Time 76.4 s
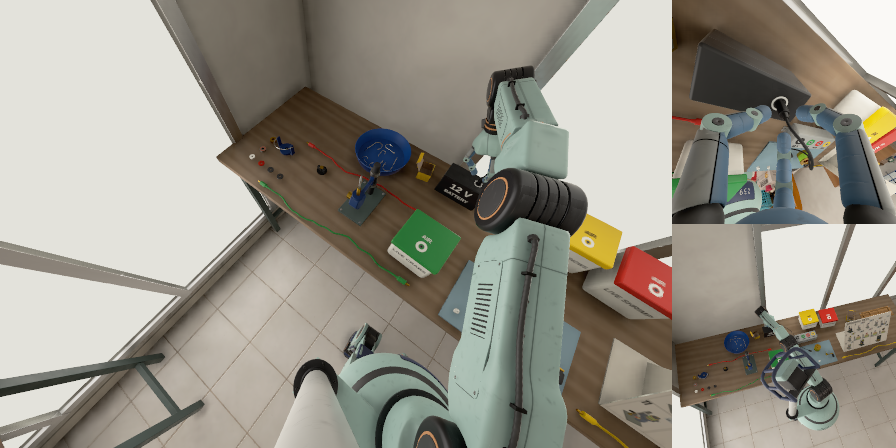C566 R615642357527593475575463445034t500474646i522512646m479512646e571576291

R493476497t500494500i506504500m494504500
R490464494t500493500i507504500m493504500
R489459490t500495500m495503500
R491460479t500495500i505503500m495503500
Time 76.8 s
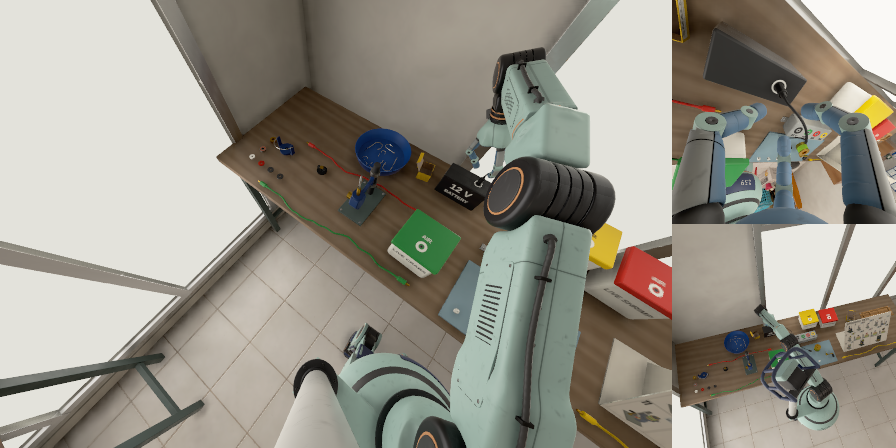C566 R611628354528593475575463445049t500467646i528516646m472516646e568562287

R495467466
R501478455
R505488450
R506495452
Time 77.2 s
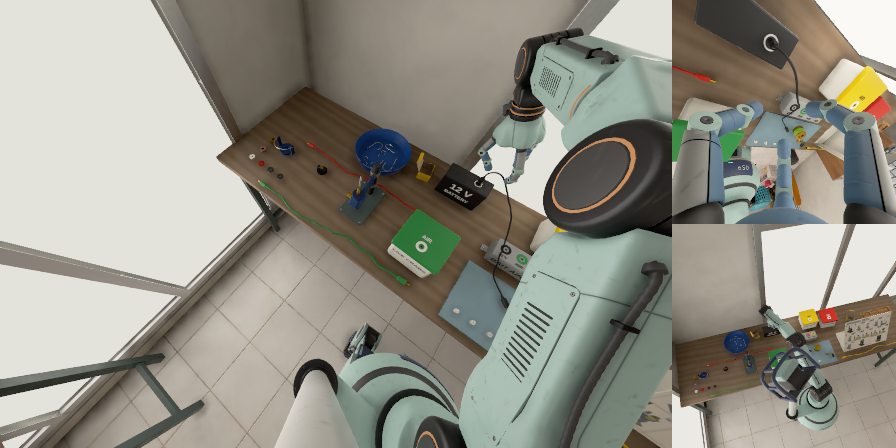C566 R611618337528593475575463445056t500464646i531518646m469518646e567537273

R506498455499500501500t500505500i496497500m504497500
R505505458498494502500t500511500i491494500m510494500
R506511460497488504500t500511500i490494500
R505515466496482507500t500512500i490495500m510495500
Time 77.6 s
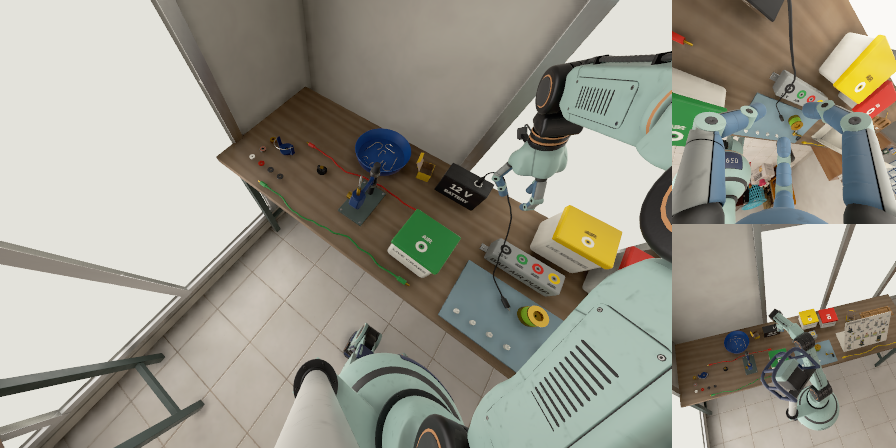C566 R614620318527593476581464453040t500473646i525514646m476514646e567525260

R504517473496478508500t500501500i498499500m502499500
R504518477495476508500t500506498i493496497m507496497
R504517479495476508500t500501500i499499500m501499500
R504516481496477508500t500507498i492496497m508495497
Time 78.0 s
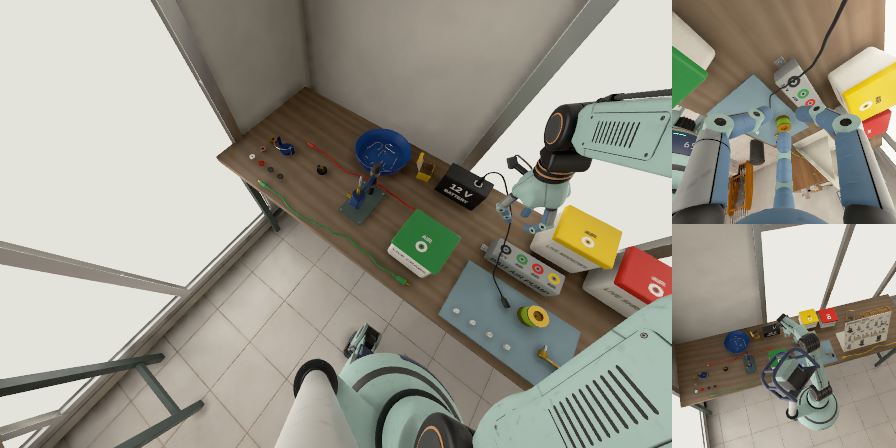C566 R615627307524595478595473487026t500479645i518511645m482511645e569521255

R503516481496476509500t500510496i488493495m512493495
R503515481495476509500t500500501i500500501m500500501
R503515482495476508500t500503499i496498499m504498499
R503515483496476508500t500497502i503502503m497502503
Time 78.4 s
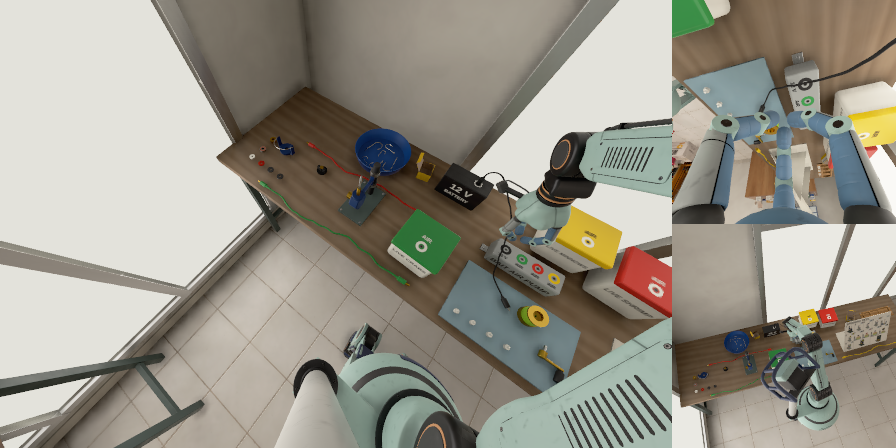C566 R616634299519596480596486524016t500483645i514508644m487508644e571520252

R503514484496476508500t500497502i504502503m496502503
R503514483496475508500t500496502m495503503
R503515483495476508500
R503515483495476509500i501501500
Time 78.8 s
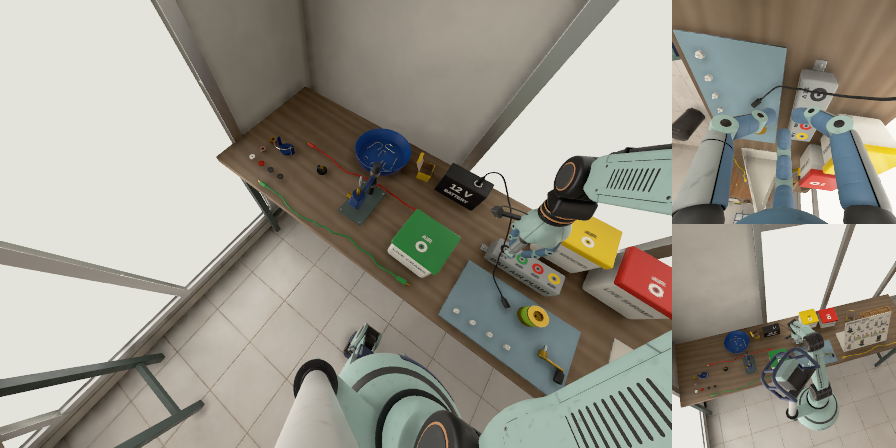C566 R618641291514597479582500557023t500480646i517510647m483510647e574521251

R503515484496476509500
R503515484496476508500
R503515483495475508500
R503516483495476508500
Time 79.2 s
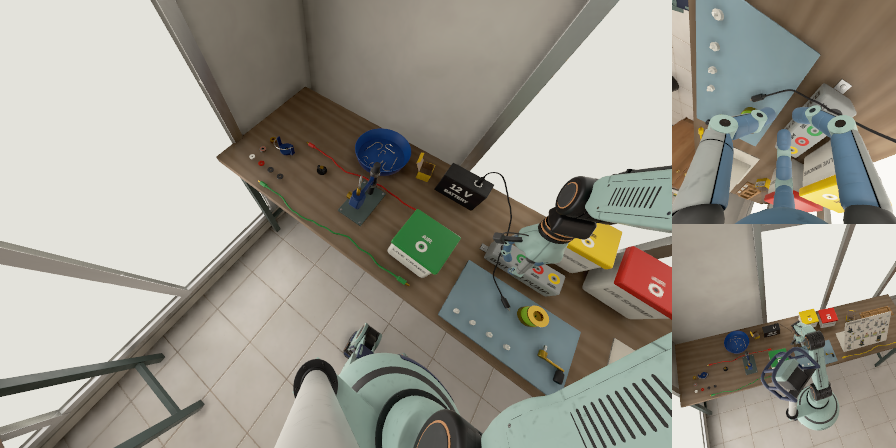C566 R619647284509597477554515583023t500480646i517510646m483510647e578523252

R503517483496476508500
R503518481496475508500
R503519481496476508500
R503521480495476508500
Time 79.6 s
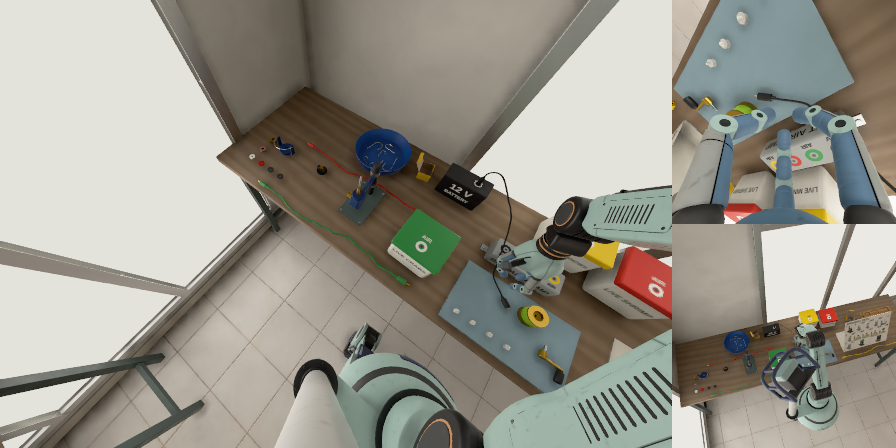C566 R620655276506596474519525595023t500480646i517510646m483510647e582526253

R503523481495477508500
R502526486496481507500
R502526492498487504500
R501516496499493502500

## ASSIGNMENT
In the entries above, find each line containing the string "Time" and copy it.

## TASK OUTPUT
Time 76.4 s
Time 76.8 s
Time 77.2 s
Time 77.6 s
Time 78.0 s
Time 78.4 s
Time 78.8 s
Time 79.2 s
Time 79.6 s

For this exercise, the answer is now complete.